Previous research has highlighted the significant role of progestins and glucocorticoids in fish oocyte maturation and ovulation. To clarify the molecular mechanisms underlying these processes, comprehensive investigations were conducted using a cyp17a2 mutant Nile tilapia ( Oreochromis niloticus) model. Analysis revealed pronounced Cyp17a2 expression in ovarian somatic cells of the tilapia. Female cyp17a2-deficient mutants exhibited markedly reduced levels of 17,20β-dihydroxy-4-pregnen-3-one (DHP) and cortisol/cortisone, leading to delayed meiotic initiation and impaired oocyte maturation and spawning. Notably, supplementation with human chorionic gonadotrophin (hCG), DHP, and cortisol effectively induced germinal vesicle breakdown (GVBD) and facilitated oocyte release with follicular cell layers in cyp17a2 -/- females. Additionally, cyp17a2 -/- and rescued cyp17a2 -/- females showed elevated transcription of steroidogenic enzymes involved in 17β-estradiol (E2) production compared to spawning wild-type females. Moreover, the reduction in Akt phosphorylation observed in cyp17a2-deficient females and upon inhibitor treatment impaired hCG-induced oocyte maturation. Conversely, activation of the phosphoinositide 3-kinase/protein kinase B (PI3K-Akt) signaling pathway partially rescued the oocyte maturation impairment caused by cyp17a2 mutation. Overall, these findings provide functional evidence supporting the critical role of Cyp17a2 in DHP and cortisol biosynthesis, which, in turn, facilitates oocyte maturation and ovulation through activation of the PI3K-Akt signaling pathway in fish.
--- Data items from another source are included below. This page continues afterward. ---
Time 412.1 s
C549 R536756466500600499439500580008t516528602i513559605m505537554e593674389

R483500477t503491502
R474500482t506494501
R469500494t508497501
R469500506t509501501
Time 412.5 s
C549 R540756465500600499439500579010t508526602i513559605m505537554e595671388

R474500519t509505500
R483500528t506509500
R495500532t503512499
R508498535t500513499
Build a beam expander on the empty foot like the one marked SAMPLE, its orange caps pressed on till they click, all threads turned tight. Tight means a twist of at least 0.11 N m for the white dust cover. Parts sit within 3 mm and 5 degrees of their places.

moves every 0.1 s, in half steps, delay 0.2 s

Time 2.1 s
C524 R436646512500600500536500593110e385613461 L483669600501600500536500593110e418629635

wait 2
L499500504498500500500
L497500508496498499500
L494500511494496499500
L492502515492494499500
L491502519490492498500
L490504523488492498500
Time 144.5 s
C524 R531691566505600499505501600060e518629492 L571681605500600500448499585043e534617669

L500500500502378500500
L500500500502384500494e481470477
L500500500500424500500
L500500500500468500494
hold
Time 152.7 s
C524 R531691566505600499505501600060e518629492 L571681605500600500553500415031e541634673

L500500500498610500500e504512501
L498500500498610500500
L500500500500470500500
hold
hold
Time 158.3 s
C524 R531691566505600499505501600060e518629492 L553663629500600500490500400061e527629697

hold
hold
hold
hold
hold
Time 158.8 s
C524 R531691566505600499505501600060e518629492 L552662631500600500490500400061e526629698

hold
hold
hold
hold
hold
脊椎动物的生殖发育过程受到类固醇激素的严格调控。早期研究表明孕激素和糖皮质激素在鱼类卵母细胞成熟和排卵等过程中起重要作用。为了深入探究这些过程的分子机制,我们在尼罗罗非鱼( Oreochromis niloticus)中建立了类固醇合成关键基因 cyp17a2的纯合突变体。研究发现, cyp17a2突变导致雌性个体血清中孕激素(17,20β-dihydroxy-4-pregnen-3-one,DHP)和糖皮质激素(cortisol/cortisone)的水平降低,卵子发生受阻,随着鱼体的生长,卵子发生过程得到恢复,但性成熟个体的卵母细胞成熟和排卵过程受损。有趣的是,在 cyp17a2 −/−雌性个体中,外源性补充hCG、DHP和皮质醇能够诱导卵母细胞的成熟,但这些成熟的卵母细胞并没有与周围的滤泡细胞分离。与产卵后的野生雌鱼相比, cyp17a2 −/−以及激素处理的 cyp17a2 −/−雌性个体显示处更高水平的与雌激素(17β-estradiol,E2)合成相关基因的表达。此外, cyp17a2突变和抑制剂处理降低了Akt的磷酸化水平,从而减少了hCG诱导的卵母细胞成熟率。相反,激动剂处理能够部分挽救由 cyp17a2突变所导致的卵母细胞成熟损伤。总的来说,该研究为Cyp17a2在DHP和皮质醇生物合成中发挥重要作用、从而通过激活PI3K-Akt信号通路促进鱼类卵母细胞成熟和排卵这一假说提供了功能性证据。.
Keywords: Cortisol; DHP; PI3K-Akt; Reproductive process; Tilapia.